Real Estate

What are the so-called phantom real estate investment deals?

As more and more investors return to the market, they will bid on properties against more experienced investors. This bidding, especially on new REOs (bank owned properties) can get fierce. Once an investor understands the Ghost Offers strategies, he will be able to use them to his advantage just like the professionals.

The term phantom deals was probably originated by a disgruntled real estate agent who became upset with local investors who would bid on properties, get a contract, and then not close when the time came. Often these investors would cancel the contract under its inspection period clause.

For the investor, this was a good strategy because they did not take any market risk to resell the property nor did they have to raise the money to close. So he was never exposed to any market risk. This is a powerful investment strategy, but for realtors, it’s Kryptonite for Superman. Somewhere in the heat of the day-to-day battle, a real estate broker probably said that investors are like ghosts when it comes to closing properties: sometimes you can see them, sometimes you can’t.

In our area, a group of wholesalers use what I call phantom deals to their maximum advantage. It should always be remembered that buying property is the last thing a wholesaler wants to do. I would much rather put the property under contract and sell it to an ultimate buyer who will actually put up the money at closing to buy it. The investor then makes the “spread” or profit on the deal.

This can be done in a number of ways, the two most popular ways being by using an assignment of the contract from the wholesaler to the ultimate purchaser, and secondly by transferring the beneficial interest from a land trust to the actual purchaser of the property. There are actually 17 ways to do real estate transactions with little or no money needed from the investor.

Local wholesalers have taken ghost bidding to a new level similar to what happens at courthouse auctions. When an REO property is first offered for sale, the group releases 6-8 different offers that essentially surround the sale price of the property. From the rejected bids, the group can learn at what price the property is likely to be put under contract.
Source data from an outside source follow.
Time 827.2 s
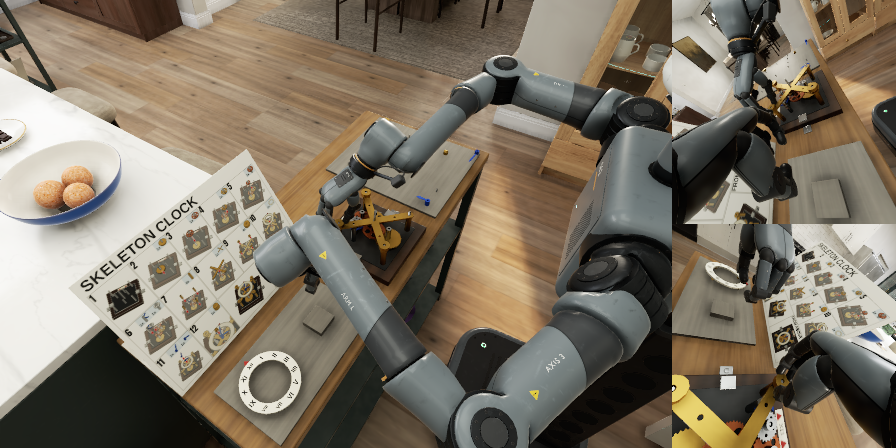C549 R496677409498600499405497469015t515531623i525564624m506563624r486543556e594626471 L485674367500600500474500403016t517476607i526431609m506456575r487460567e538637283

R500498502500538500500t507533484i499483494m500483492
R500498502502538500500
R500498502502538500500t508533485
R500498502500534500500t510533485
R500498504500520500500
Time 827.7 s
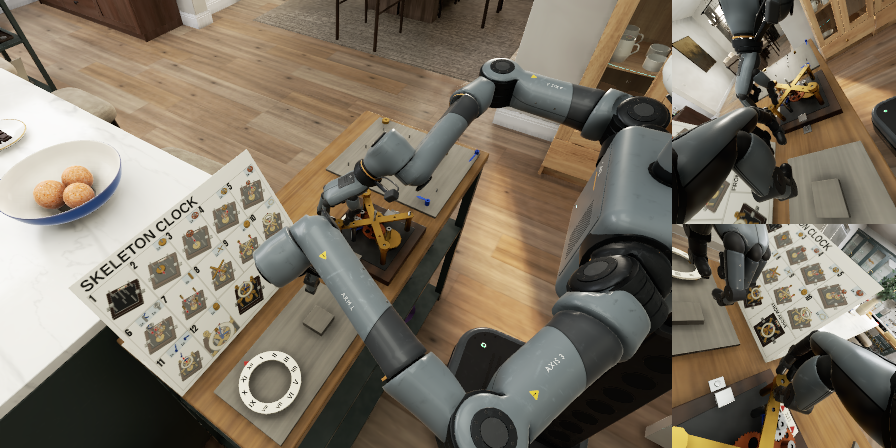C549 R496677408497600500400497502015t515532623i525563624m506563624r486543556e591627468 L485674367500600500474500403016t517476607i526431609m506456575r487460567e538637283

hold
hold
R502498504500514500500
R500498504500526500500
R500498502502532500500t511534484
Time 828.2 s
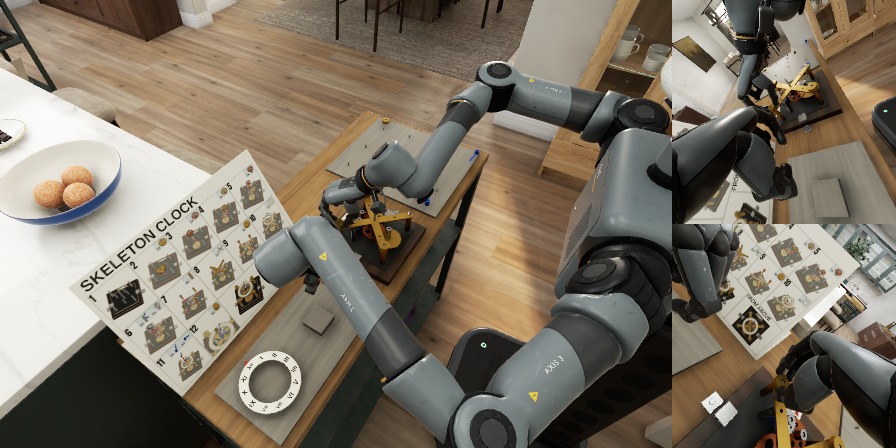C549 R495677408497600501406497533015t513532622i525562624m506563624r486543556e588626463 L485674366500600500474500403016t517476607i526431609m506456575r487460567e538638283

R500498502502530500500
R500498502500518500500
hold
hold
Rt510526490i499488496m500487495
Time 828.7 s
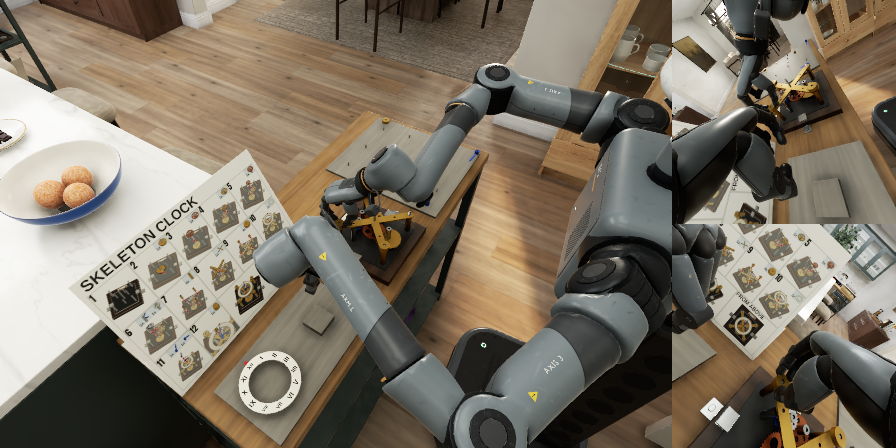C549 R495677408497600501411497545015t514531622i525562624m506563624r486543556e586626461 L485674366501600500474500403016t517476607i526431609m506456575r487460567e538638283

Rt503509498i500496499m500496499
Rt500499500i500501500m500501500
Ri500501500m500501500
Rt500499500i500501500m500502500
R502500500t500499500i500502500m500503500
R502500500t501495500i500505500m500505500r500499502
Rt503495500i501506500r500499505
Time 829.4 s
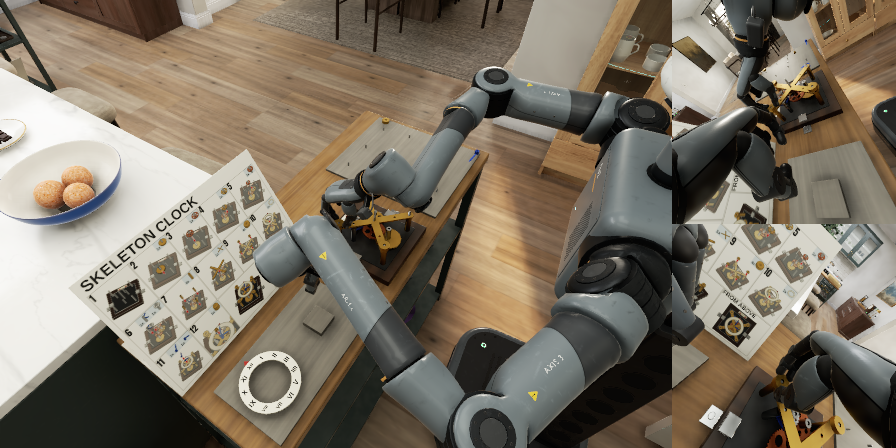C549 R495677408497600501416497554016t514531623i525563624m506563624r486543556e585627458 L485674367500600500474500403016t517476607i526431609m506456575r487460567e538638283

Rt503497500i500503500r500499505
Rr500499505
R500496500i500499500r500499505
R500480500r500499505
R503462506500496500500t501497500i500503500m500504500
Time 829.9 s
Since they have no intention of buying the property, their offers may be totally foolish. An absolutely dumb offer is usually higher than the initial listing price. The listing agent is misled into thinking that there is great interest in the property. If one of the group gets the property under contract, the whole group markets it on their email list and sometimes they sell it.

However, if the investor who got the contract is not in your group, this “outsider” got it by bidding against phantom bids and ends up overpaying for the property. This technique has been used by major players in the field of foreclosure auctions since public auctions began hundreds of years ago.

In short, if you hear the term phantom offer, consider the source because it’s bad news for realtors and worse news for inexperienced investors trying to get their hands on newly listed REOs. The people who fall victim to this tactic the most are rehabbers who tend to overpay for properties because they think they can create equity in the property by fixing it up. This is true up to a point of diminishing returns where the maximum price they can get is hampered by conventional lenders and appraisals by joint appraisers.